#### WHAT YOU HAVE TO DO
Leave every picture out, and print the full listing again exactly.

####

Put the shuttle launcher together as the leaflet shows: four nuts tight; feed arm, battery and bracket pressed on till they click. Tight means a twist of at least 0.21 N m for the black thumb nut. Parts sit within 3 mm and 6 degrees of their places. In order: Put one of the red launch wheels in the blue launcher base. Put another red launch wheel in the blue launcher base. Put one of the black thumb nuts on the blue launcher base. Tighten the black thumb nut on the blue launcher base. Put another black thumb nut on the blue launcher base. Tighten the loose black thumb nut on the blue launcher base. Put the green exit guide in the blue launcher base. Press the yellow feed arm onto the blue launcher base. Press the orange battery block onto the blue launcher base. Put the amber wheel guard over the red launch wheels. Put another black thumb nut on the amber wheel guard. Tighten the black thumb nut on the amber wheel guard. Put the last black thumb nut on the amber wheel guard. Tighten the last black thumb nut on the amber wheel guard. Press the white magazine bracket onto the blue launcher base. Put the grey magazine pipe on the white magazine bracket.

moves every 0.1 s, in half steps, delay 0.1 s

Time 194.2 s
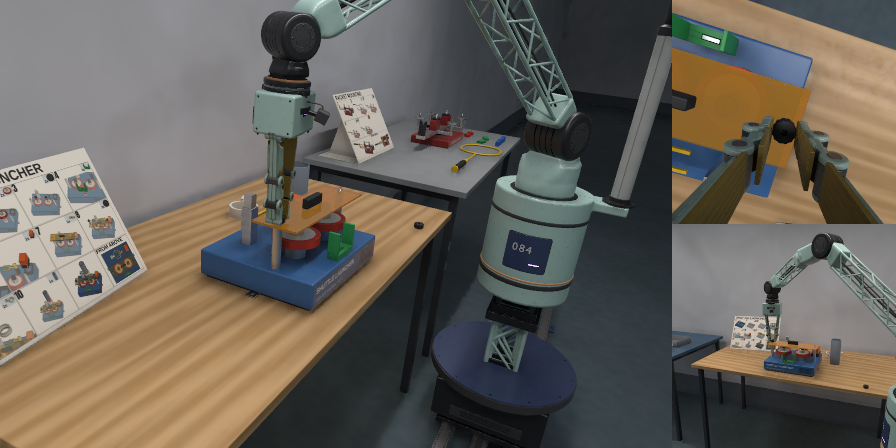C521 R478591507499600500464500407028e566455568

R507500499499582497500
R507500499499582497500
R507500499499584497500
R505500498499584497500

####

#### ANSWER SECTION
Put the shuttle launcher together as the leaflet shows: four nuts tight; feed arm, battery and bracket pressed on till they click. Tight means a twist of at least 0.21 N m for the black thumb nut. Parts sit within 3 mm and 6 degrees of their places. In order: Put one of the red launch wheels in the blue launcher base. Put another red launch wheel in the blue launcher base. Put one of the black thumb nuts on the blue launcher base. Tighten the black thumb nut on the blue launcher base. Put another black thumb nut on the blue launcher base. Tighten the loose black thumb nut on the blue launcher base. Put the green exit guide in the blue launcher base. Press the yellow feed arm onto the blue launcher base. Press the orange battery block onto the blue launcher base. Put the amber wheel guard over the red launch wheels. Put another black thumb nut on the amber wheel guard. Tighten the black thumb nut on the amber wheel guard. Put the last black thumb nut on the amber wheel guard. Tighten the last black thumb nut on the amber wheel guard. Press the white magazine bracket onto the blue launcher base. Put the grey magazine pipe on the white magazine bracket.

moves every 0.1 s, in half steps, delay 0.1 s

Time 194.2 s
C521 R478591507499600500464500407028e566455568

R507500499499582497500
R507500499499582497500
R507500499499584497500
R505500498499584497500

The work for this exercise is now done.